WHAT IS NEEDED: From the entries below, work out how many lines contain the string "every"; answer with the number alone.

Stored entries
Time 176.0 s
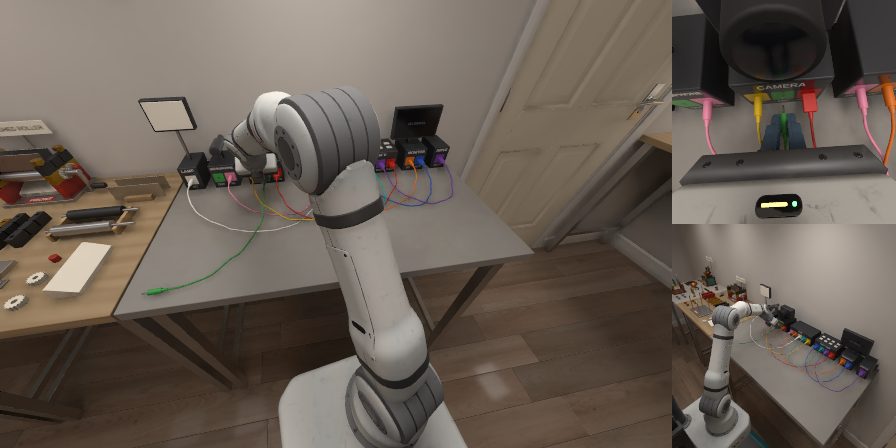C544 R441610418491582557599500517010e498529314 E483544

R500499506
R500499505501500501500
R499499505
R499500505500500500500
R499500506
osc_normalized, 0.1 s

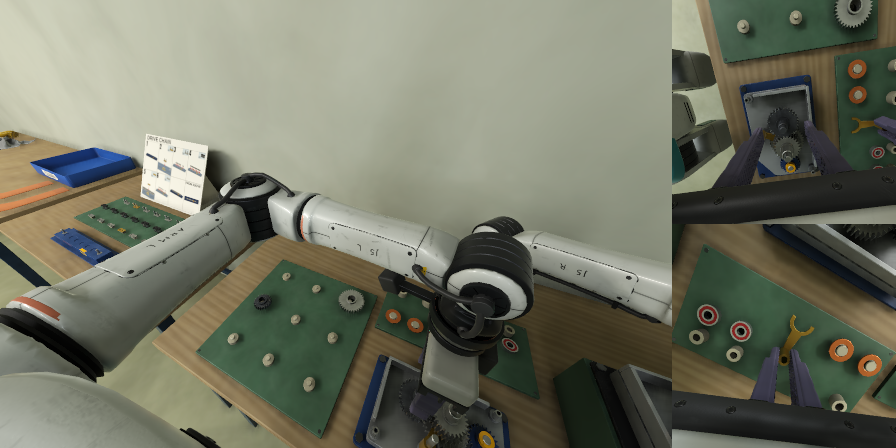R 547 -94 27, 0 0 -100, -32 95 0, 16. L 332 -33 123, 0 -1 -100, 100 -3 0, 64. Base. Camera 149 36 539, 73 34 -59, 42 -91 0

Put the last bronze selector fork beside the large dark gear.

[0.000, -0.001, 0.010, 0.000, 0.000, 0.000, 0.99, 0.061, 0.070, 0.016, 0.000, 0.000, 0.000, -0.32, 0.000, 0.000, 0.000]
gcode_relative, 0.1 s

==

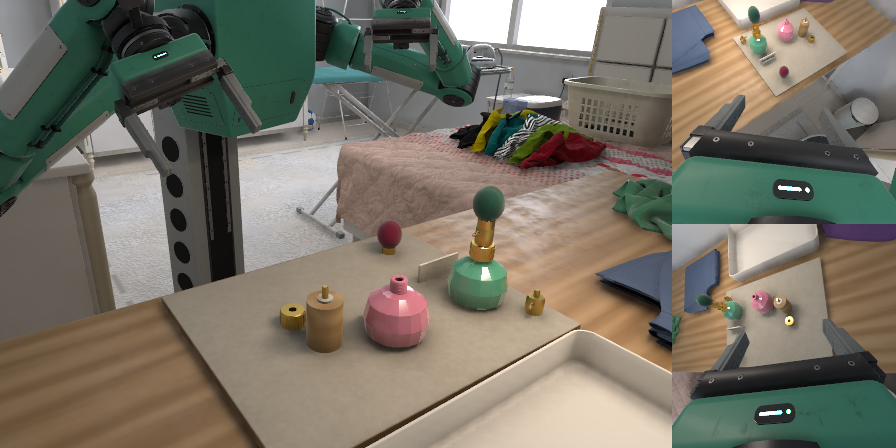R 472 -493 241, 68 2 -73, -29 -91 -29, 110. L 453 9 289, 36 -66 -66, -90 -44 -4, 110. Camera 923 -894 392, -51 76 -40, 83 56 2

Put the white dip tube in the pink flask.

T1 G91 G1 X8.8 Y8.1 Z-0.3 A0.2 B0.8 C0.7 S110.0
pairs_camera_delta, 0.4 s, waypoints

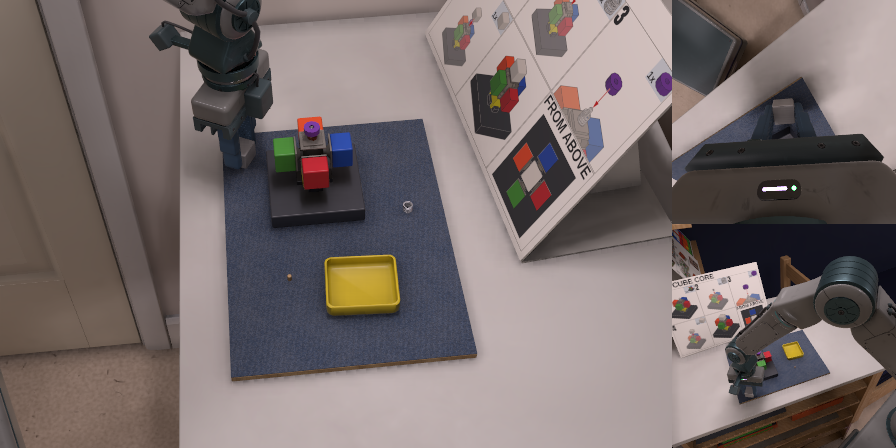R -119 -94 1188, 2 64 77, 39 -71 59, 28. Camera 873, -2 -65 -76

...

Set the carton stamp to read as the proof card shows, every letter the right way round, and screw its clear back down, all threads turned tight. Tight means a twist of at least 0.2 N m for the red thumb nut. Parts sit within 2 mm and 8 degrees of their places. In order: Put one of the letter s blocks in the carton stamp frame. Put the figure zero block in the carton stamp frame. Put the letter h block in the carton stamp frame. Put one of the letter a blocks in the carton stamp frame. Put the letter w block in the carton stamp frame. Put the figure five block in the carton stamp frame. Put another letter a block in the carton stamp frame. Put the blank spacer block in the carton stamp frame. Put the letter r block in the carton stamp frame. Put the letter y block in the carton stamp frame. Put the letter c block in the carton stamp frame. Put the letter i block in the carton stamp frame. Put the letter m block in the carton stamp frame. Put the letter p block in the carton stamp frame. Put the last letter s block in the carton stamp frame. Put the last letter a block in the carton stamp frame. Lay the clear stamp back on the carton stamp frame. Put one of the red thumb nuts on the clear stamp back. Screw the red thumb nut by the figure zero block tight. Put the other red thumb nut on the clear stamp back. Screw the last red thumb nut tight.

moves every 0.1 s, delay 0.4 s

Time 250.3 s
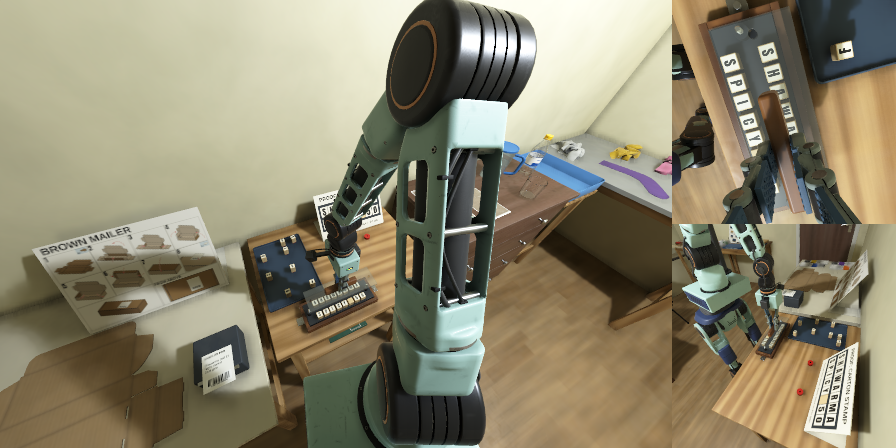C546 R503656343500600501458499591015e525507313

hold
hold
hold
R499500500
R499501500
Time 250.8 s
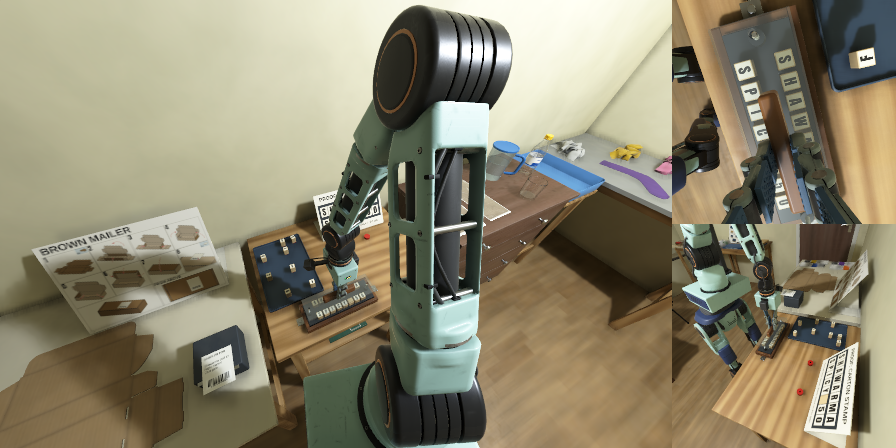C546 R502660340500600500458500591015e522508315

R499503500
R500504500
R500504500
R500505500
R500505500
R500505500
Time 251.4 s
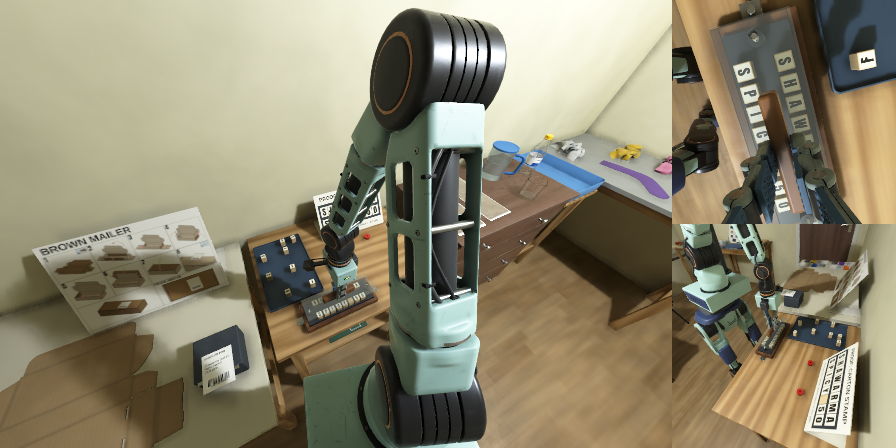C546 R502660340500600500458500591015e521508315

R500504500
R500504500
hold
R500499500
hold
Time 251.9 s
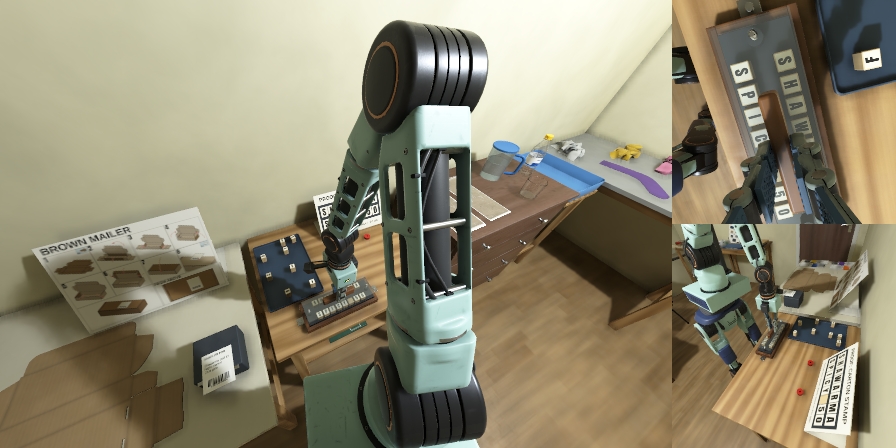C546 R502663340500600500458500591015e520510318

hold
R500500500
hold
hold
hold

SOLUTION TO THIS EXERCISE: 2